As a market strategist for over the past 13 years, I’ve corresponded and provided market color to thousands of retail and institutional investors. In this post, I wanted to share what I have consistently found to be a distinguishable factor that sets successful traders apart. The difference that divides professional traders is an important lesson for all investors that boils down to trading psychology. This specific mindset is what prevents professionals from chasing losing trades and blowing up their accounts. I’m sharing this to help investors realize how a small and simple change may spark a drastic change in stemming underperformance that many investors suffer from.

Trading Goes South

Every investor has experienced a trade where the trade, chart, and analysis just seemed to align perfectly. However, after entering the trade, it starts to move in the opposite direction. The next step you take is what sets successful traders apart.
With professionals, they simply shrug off the fact that they were wrong, cut their losses, and move onto the next trade. While on the other hand, many retail investors struggle with the challenge of being “wrong” and look for reasons to add more risk in an attempt to “get back to breakeven.” This is where most traders start to unravel with the first steps towards adding too much
risk and potentially blowing up a trading account on the account of “not wanting to be wrong.” Unfortunately, this psychological attachment to winning is what I have observed to cause most traders to blow up their accounts.

We are only human

We all have a natural inclination to want to win. No one likes to take a loss on a trade, but many people equate “losing” to taking a loss on a trade. This leads to a terrible habit of holding on to losing trades for too long or adding on to losing trades.
Many inexperienced traders would define winning as closing out a profitable trade every single time – an impossible feat. As a strategist who has worked with thousands of investors, I can tell you that an experienced investor can accurately call the directional outlook of an asset about 60-65% of the time. Yet, I hear many novice investors attempt to “win” 80-90% of trades, a near impossibility in the long run. To change one’s psychology for trading, we need to redefine what winning is in a trading account.

Redefining Success

So, what does it mean to “win” in trading?
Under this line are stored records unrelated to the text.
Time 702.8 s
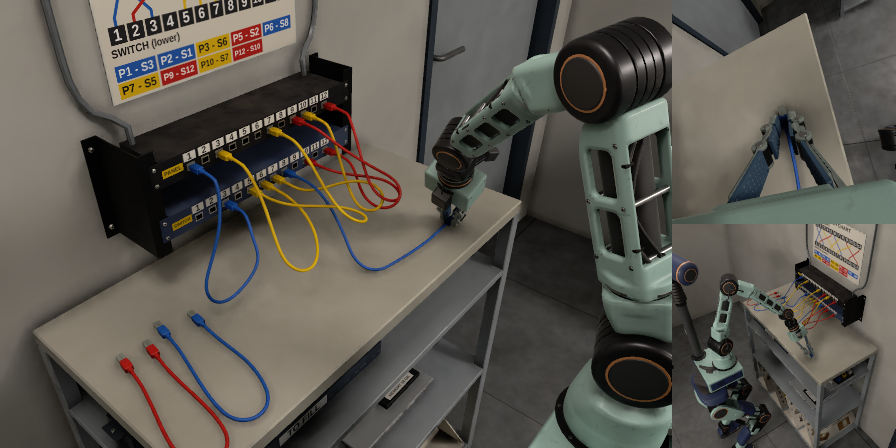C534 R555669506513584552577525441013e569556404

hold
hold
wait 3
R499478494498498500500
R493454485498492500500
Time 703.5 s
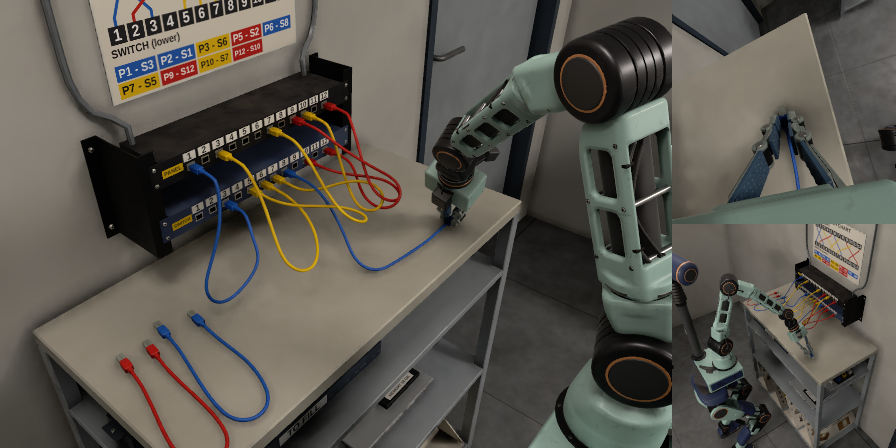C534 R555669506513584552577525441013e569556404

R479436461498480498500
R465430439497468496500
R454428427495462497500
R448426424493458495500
Ultimately, our goal as traders is to make a profit in the long run, winning or losing individual trades is somewhat irrelevant for the bigger picture. Once traders realize that losing is just a part of trading, and focuses on reducing losses, that is the psychological shift that sets professionals apart. As traders, we do not need to aim to profit from every trade or even a large percentage of trades. A trading strategy with only 50% winners is still an effective strategy if it produces larger profits than the 50% of losing trades. On the flip side, I can find countless traders who claim an 80% winrate but are losing money each year. Traders need to shift their mindset from winning, to focus on being disciplined on long term
profitability. This leads us to our next question, how does one focus on long term profitability?

Playing the Wrong Game

In 1986 James P. Carse wrote a book called Infinite vs. Finite Games. James was not a trader or a financial professional, yet this book redefined game theory and how we think about leadership, war, business, and countless other disciplines. A fantastic talk by Simon Sinek highlights how to apply this to succeed at leadership. The eye-opening lesson from this book is realizing what type of game an investment account is classified as. Finite games such as basketball or football have set rules, and a declared winner and loser at the end. While on the other hand, infinite games such as trading, owning a business, operating a casino are all “games” that have no set rules with no winners or losers, just players and those who drop out of the game. The revelation is that there is no such thing as “winning” in trading, only the investors who are still investing, and investors who have lost their money and have to drop out of trading. In this infinite game of investing, traders need to focus on maintaining a portfolio’s value, not each individual trade. Most investors are unsuccessful as traders simply due to a focus on winning each trade (a finite game) while risking their entire accounts just to “win.” Once an investor realizes that the game they are playing is infinite, and the sole focus should be on “staying in the game”, that is when a trader has the potential to succeed in trading.

The Golden Rule

With a clear understanding of the game, we shift our focus on long term profitability and “staying in” this infinite game of financial markets. The answer is astoundingly simple and rooted in the fundamentals of math. Never risk more than 1-2% of your entire account on any single trade. The primary shift in thinking for professionals is on risk, not reward. At all costs, one must prevent a trading account from blowing up (dropping out of the infinite game). Without running too deep into the math, it all comes down to the power of exponential functions. The % amount that is required to breakeven, grows at an exponential pace for every 1% loss in your trading account. The # of trades that are required to blow up an account, grow at an exponential pace for every 1% less you risk per trade. Simply due to these 2 functions that govern your trading accounts, you can reduce the risk of “blowing up your account” significantly by risking only 1-2% of your entire account per trade. Moreover, I’ve noticed that traders are less emotionally attached to small trades and less likely to chase a losing trade. When traders risk very large amounts, they tend to become emotionally attached and get into bigger trouble.

 

 

 

Summary

Psychology has a large effect on human behavior and many studies confirm biases that we have towards risk and reward. The more we understand this, the better we are with making adaptations and using rules to correct those biases. Fortunately, the rules for risk management to prevent your account from blowing up are surprisingly simple. However, investors must first learn to shift their focus away from winning towards risk management. Arguably this is the most difficult but important lesson for any investor to learn in order to succeed at trading. The finite vs. infinite game theory is simply a tool in helping investors inspire a change in thinking. Professionals have to first learn how to minimize portfolio losses above making money or winning, which is what keeps them in the game. A simple way to do this is by risking only 1%-2% of your account per trade. Even with a string of losing trades, you still have a large portion of your portfolio left to continue trading and staying in the game.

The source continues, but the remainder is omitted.